Many athletes go throughout their career with a variety of training protocols. This is both good and bad as there are many philosophies as to proper conditioning. There are two types of training in-season and off-season. They should be different in how they approach developing the athlete through both phases of the season. I have been in the fitness industry for 24 years and have worked with young athletes all the way through professional athletes. I am going to share my thoughts on the best strategies I have seen in my career.
On-season training protocol involves the athlete being in the midst of their normal sport season. This means that they typically have practice Monday through Friday with games sprinkled in throughout the week and weekends. This does not leave a ton of time for the strength training side of the training protocol. Athletes can benefit from light strength training with high volume reps approximately two times per week depending on the intensity of the schedule that week. This means that they should focus on total body conditioning while focusing on some areas of neglect or that are injury prone. An athlete in a unilateral sport should focus on more unilateral movements involving dumbbells, core, medicine balls, and body weight.

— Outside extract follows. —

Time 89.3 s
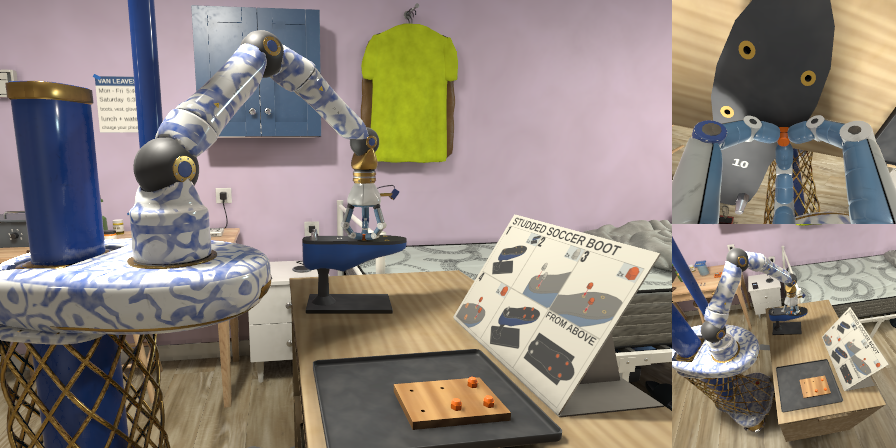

Athletes can incorporate compound movements but that should not be their sole focus when participating in a unilateral sport. An athlete’s strength program should focus on areas of neglect and weakness to combat any imbalances that may occur from their normal sport. On-season training should also highly focus on recovery, foam rolling, deep tissue massage, and stretching. This is how you keep your athletes healthy throughout the season. As far as the conditioning side goes an athlete should focus on the plays and skills needed to play the sport. This does not mean incorporating high intensity running or long distance running while in season. An athlete should use the off-season to get in shape and once the season begins knowing the plays and skills are far more valuable.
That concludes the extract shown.